Even Eztli had to grip the desk to keep from stumbling. The Symbiont, gone?

Senrii barreled on as if she hadn't just tossed another grenade into their own bunker. "Anyway, I'm guessing the third one has been around as long as the original, only nobody found it. Nobody before my mom when she was a kid, anyway. It's in a cave system under La Table d'Or."

If the same aliens that had placed the Symbiont on Tellus were on their way here to telluform the planet, humanity would need every advantage possible. "I understand," Eztli said. "We need your mother to be the only Master-Mind in the system if we're to have a chance when the vanguard arrives."

"Right." Senrii put her hands on her hips. "I'm just not sure how we kill--"

"AIda," Eztli said, "are there lifepods at the top layer that the alien tower has speared?"

"Yes...?" AIda said, sounding uncertain.

"Can we release and move all of the speared Lifeships at once, to isolate the tower from the rest of the ship?"

"You can," AIda said. The wireframe view of the ship ticked inward, highlighting the inner cylinders layer by layer. "I can still contact the impaled chunks of the inner continents from here." Then the image ticked out, highlighting in red the ruins of three more layers extending along the tower out from the seventh layer, where they were. "But continents twenty-three through twenty-one are broken. Those are the ruined layers of the onion farther out from us along the alien tower. I can't contact them. You'd have to reach them and manually give their Lifeships the command to release, then get to the lifepods on twenty-one. There's no atmosphere, and--"

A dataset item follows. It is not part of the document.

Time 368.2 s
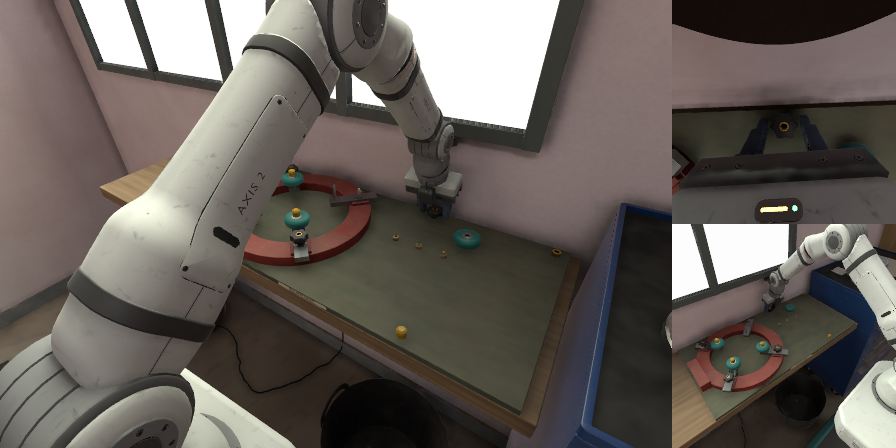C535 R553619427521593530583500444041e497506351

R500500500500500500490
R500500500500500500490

"We just need a way out to the ruined layers," Eztli said.

"There's the tower," Tvorh said. When Senrii turned to look at him, he shrugged sheepishly. "I kinda...had a memory of being one. It's a transport ship. Part of it is hollow inside. We could descend it to the outer layers."

"That's it." Eztli turned from the display and clapped her hands. "We had all best suit up. We're soon to leave this tomb-ship behind."

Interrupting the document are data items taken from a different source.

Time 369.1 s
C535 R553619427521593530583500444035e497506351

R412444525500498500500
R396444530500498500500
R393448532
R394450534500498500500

"Care to tell me your genius plan, Eztli?" Senrii asked.

"Certainly. One moment." Eztli turned back to the console. "On my mark, AIda, please set a two-hour launch timer for all the continents you can reach. Senrii, also mark the time for us, please."

"What--"

"Mark." Eztli slapped the table, then spun. "That's it. Suit up while I finish some business with AIda. I'll explain along the way." Anything to put off wearing that disgusting vacuum-moth for a few minutes longer.

"Oh, yeah," Senrii added. "We also have to stop your family from attacking Acerbia, Eztli."

Eztli sighed. "They aren't my family any longer. AIda, get me that data copy, now."